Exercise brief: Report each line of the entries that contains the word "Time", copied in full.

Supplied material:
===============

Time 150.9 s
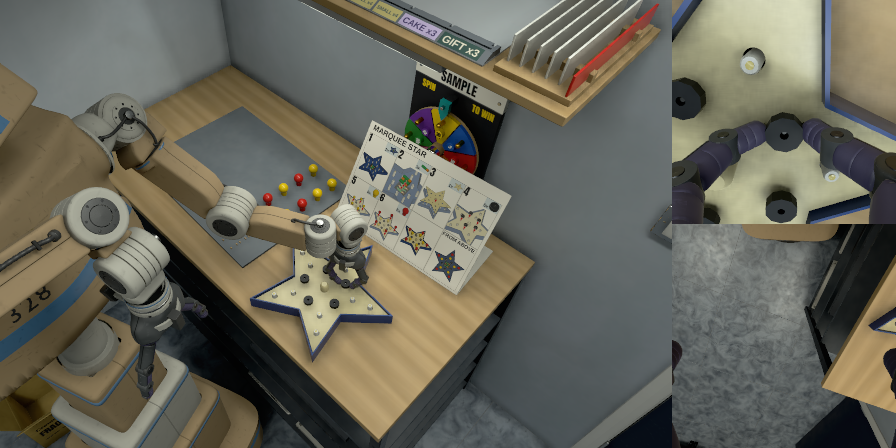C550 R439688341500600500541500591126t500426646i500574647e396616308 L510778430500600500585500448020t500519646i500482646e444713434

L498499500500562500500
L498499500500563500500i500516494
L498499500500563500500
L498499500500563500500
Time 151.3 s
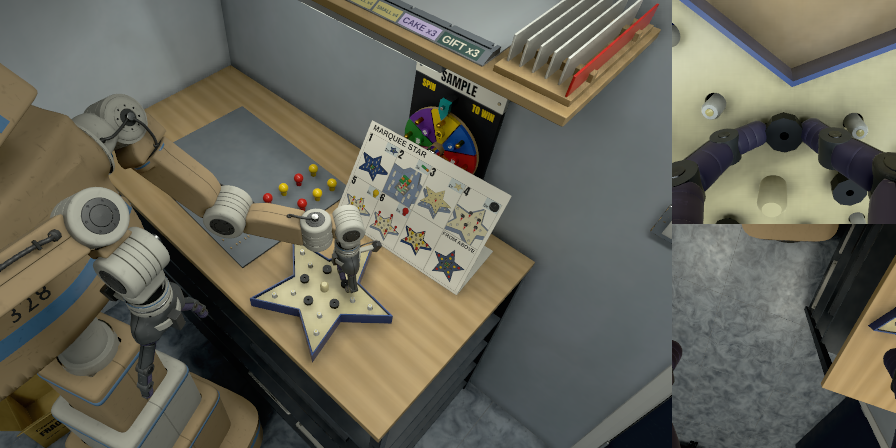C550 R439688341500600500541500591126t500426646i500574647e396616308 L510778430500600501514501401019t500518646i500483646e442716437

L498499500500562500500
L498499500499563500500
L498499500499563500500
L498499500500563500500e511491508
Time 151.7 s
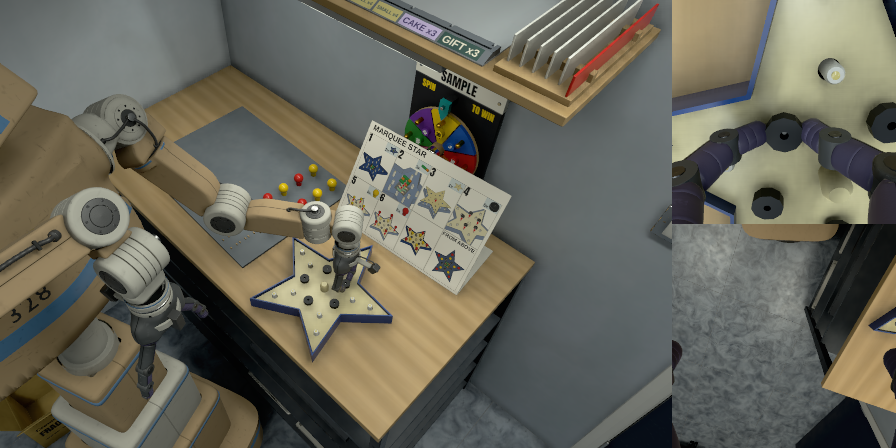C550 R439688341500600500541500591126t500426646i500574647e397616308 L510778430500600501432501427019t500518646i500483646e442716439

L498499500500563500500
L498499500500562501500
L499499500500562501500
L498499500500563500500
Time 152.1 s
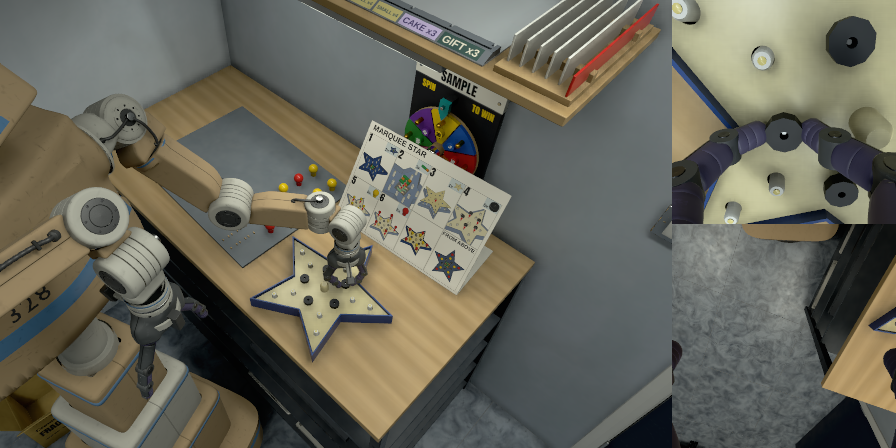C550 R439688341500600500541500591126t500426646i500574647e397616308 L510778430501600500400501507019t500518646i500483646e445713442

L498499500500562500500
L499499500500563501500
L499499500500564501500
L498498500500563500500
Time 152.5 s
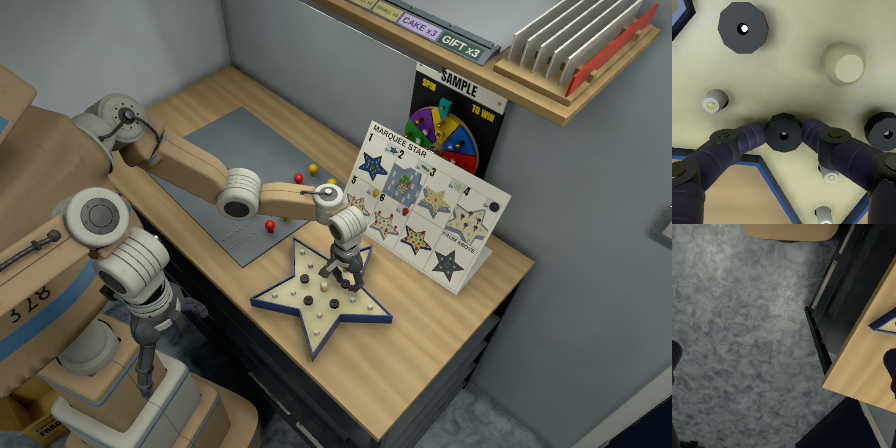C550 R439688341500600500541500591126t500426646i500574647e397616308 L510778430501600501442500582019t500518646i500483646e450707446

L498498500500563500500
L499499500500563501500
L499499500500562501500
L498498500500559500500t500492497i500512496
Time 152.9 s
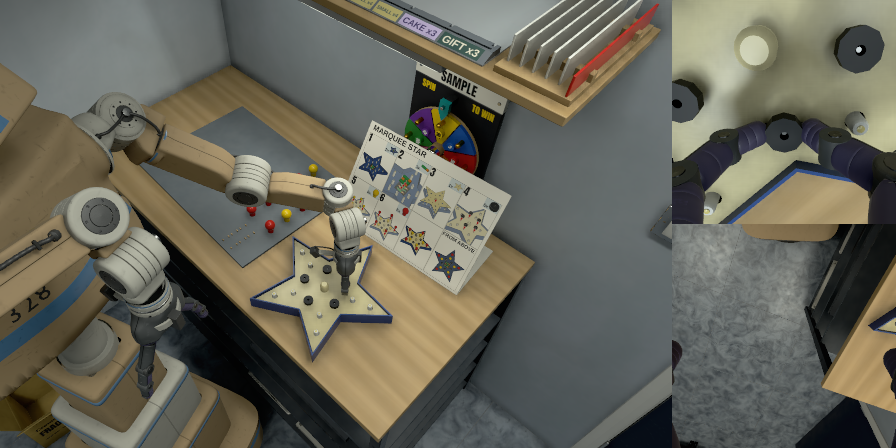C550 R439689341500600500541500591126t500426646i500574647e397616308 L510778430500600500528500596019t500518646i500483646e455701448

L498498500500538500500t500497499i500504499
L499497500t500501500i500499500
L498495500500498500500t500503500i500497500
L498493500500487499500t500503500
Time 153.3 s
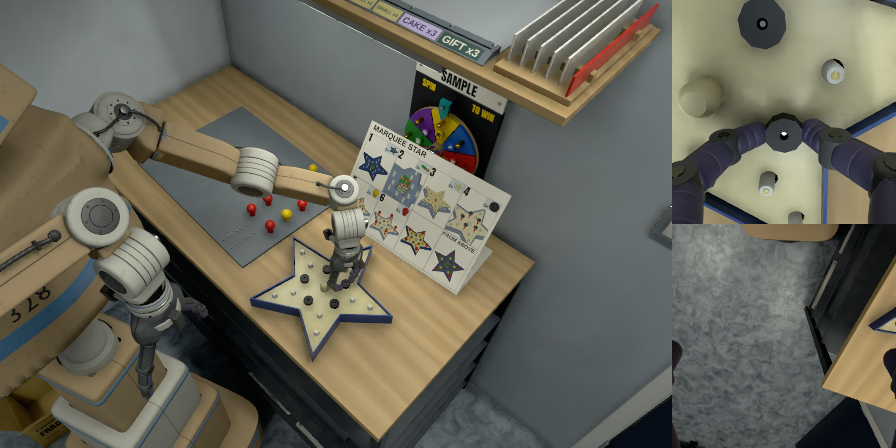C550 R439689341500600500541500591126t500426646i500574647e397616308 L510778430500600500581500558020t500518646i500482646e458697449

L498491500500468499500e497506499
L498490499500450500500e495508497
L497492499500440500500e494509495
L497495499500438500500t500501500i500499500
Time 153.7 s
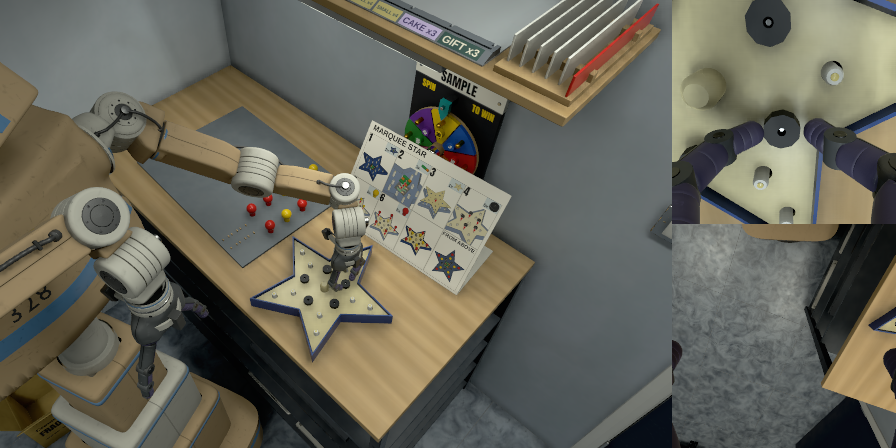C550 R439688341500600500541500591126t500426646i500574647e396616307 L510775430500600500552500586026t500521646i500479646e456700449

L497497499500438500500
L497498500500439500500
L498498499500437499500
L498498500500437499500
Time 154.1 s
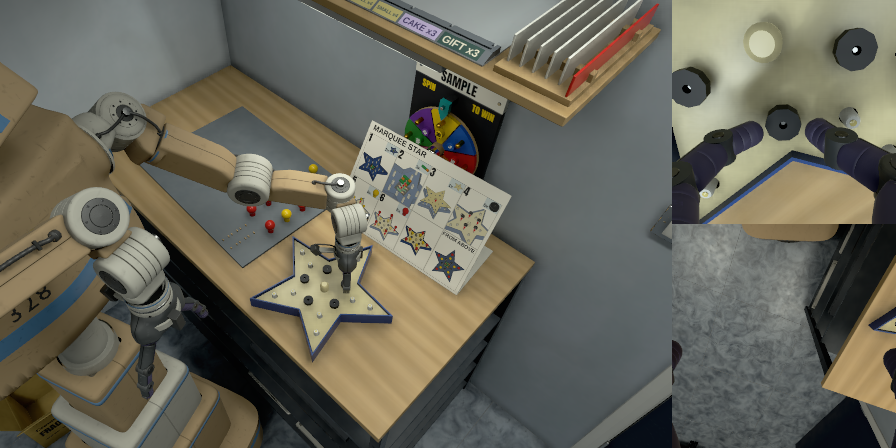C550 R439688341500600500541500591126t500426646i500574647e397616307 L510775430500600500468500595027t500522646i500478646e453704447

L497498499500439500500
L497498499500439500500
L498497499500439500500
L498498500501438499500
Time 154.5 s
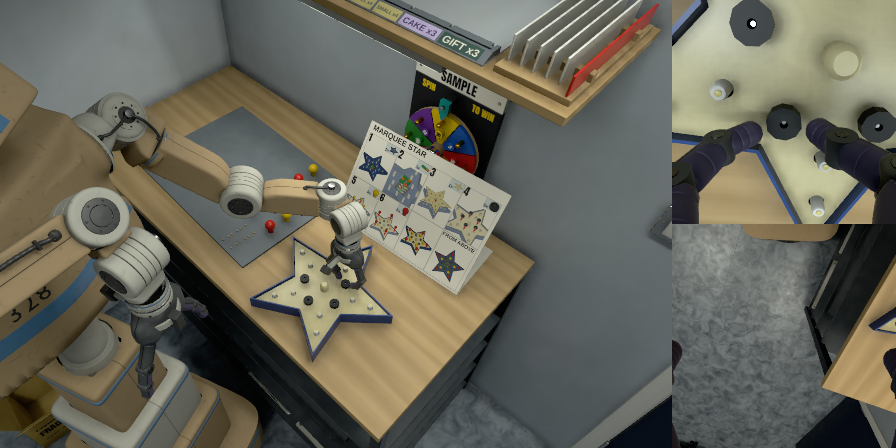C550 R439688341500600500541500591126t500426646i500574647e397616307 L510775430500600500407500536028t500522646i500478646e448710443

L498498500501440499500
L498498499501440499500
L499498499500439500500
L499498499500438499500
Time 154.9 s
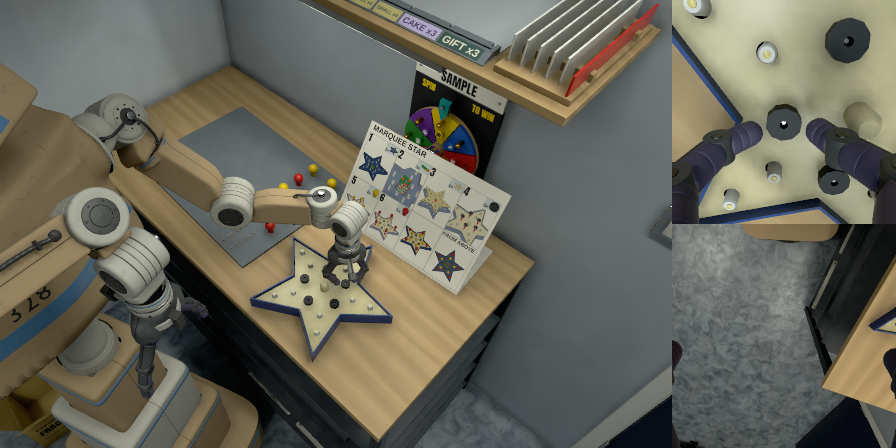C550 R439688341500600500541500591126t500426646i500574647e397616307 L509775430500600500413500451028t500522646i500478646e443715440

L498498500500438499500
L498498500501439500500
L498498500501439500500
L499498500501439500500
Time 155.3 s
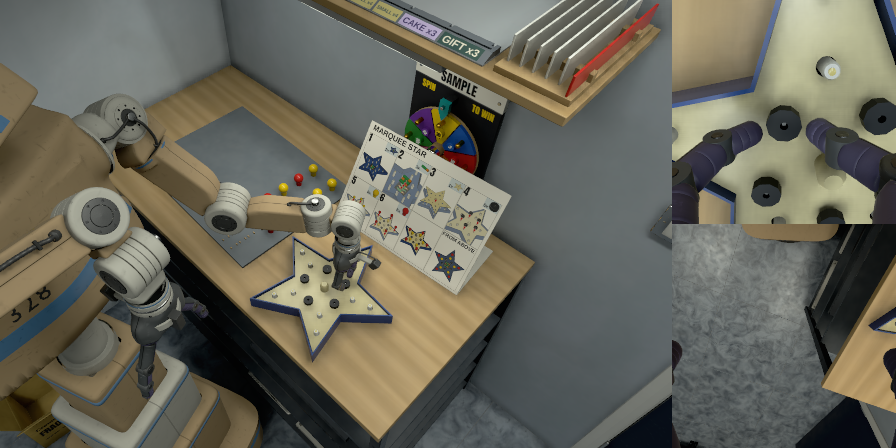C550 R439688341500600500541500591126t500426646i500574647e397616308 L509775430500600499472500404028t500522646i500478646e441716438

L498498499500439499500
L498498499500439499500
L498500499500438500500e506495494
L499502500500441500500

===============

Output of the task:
Time 150.9 s
Time 151.3 s
Time 151.7 s
Time 152.1 s
Time 152.5 s
Time 152.9 s
Time 153.3 s
Time 153.7 s
Time 154.1 s
Time 154.5 s
Time 154.9 s
Time 155.3 s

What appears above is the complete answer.